При обсуждении этих данных обратим внимание на важность выделения билиарного и алкогольного вариантов СД-П, различающихся не только по патофизиологии, но и по ответу на лечение, на что также указывает и M.S. Petrov [1]. Отметим, что принятые лечебные меры (включая использование метформина) оказались достаточно эффективными и безопасными не только при билиарном, но и при алкогольном вариантах СД-П (в последнем случае, однако, преимущественно в отсутствие значительного повышения уровней АСТ в крови).
Наличие среди выделенных критериев значений индекса НОМА-В (глюкозотоксичность, остаточная функция β-клеток поджелудочной железы), уровней урикемии, азотемии и провоспалительных биомаркеров указывает на значимость неблагоприятного микроокружения как в патогенезе самого СД-П, так и в реализации эффекта принимаемых лечебных мер (например, посредством влияния негативных метаболических, провоспалительных, протромботических, профибротических и иных факторов на взаимодействие сахароснижающих препаратов с тканями-мишенями). Важно, что эффективность и будущее лечение не зависит от возраста, пола больных, уровней гликемии, курения, употребления алкоголя, перенесенных вмешательств на поджелудочной железе и ее структурных нарушений, что позволит изменять предполагаемые подходы к прогнозированию лечебной тактики в отношении широкого контингента больных СД-П. Использование предлагаемых критериев прогнозирования эффективности и безопасности сахароснижающей терапии при СД-П может способствовать улучшению результатов лечения больных этой категории.
Заключение
СД-П представляет собой актуальную полидисциплинарную проблему, многие аспекты которой, прежде всего вопросы контроля гликемии, требуют дальнейшего изучения. Перспективным является применение пероральных сахароснижающих препаратов, таких как метформин. Однако тактика выбора сахароснижающего лечения больных различными формами СД-П до настоящего времени окончательно не определена, также недостаточно изучена эффективность и переносимость препарата при данном заболевании. Также до настоящего времени не сформулированы прогностические критерии эффективности и безопасности сахароснижающего лечения пациентов с СД-П.
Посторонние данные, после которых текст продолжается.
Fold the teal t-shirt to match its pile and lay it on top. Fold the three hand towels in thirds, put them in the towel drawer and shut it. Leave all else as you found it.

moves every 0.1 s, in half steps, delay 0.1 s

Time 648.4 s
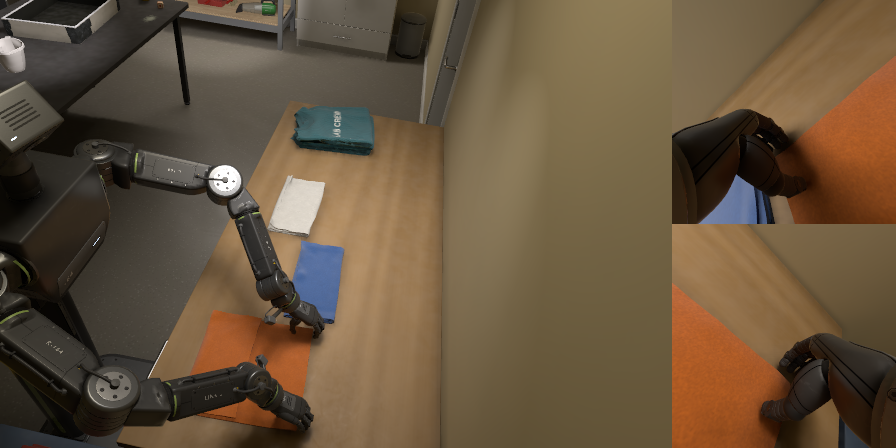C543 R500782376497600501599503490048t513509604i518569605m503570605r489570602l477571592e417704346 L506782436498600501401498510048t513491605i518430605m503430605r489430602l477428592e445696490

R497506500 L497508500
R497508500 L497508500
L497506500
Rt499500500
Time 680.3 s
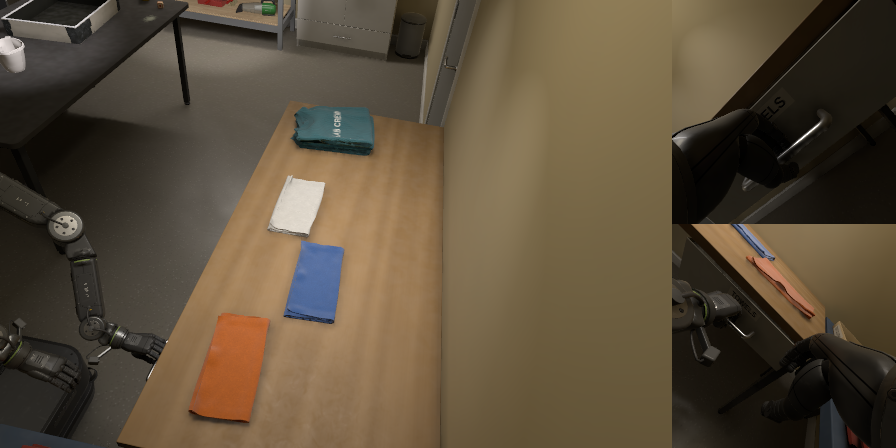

Проведенные исследования позволили выявить ряд факторов риска развития СД-П, прежде всего мужской пол, низкая масса тела, неудовлетворительный контроль гликемии, курение и употребление спиртного, хирургическое вмешательство на поджелудочной железе в анамнезе, структурные изменения поджелудочной железы.
В результате проведенных исследований установлено, что применение метформина при СД-П в качестве монотерапии либо в комбинации с препаратами инсулина позволяет улучшать контроль гликемии, снижать дозы инсулина, уменьшать риски рецидивов панкреатита и ухудшения функции почек.
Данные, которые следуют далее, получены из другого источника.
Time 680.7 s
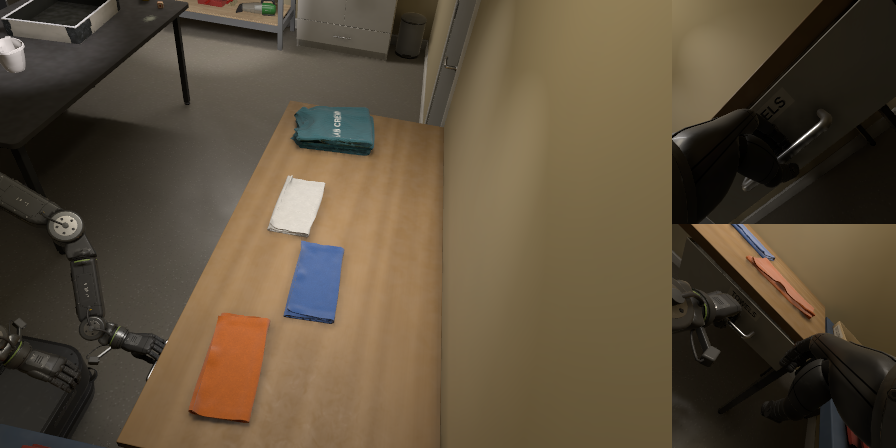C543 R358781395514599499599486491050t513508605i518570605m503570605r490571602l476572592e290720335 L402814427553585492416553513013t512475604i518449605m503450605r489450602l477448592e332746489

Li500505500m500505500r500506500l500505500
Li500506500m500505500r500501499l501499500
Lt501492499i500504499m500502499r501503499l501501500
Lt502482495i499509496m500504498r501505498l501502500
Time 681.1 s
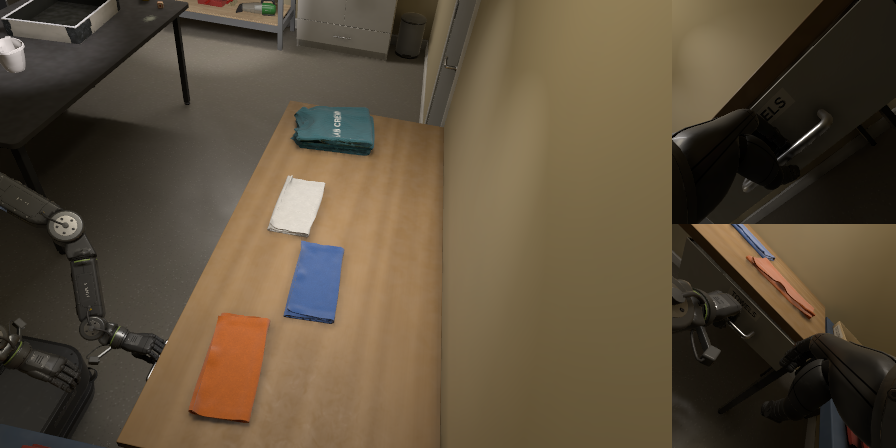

Полученные данные позволяют обосновать целесообразность применения метформина в качестве монотерапии либо в сочетании с инсулином в индивидуально рассчитываемых дозировках, сформулировать рекомендации по выбору оптимальной тактики медикаментозной терапии, обеспечивающей высокий клинический эффект при удовлетворительной переносимости.
Вклад авторов. А.Э. Багрий, И.Ю. Никулин, Е.С. Михайличенко – концепция и дизайн исследования. Е.С. Михайличенко, И.Ю. Никулин – сбор и обработка материала. Я.А. Совпель – статистическая обработка данных. А.Э. Багрий – написание текста. Е.С. Михайличенко, А.Е. Кутья – редактирование.
Дополнительная информация
Публикация статьи осуществляется в рамках диссертационной работы: «Подходы к диагностике и лечению сахарного диабета, развившегося вследствие поражений поджелудочной железы».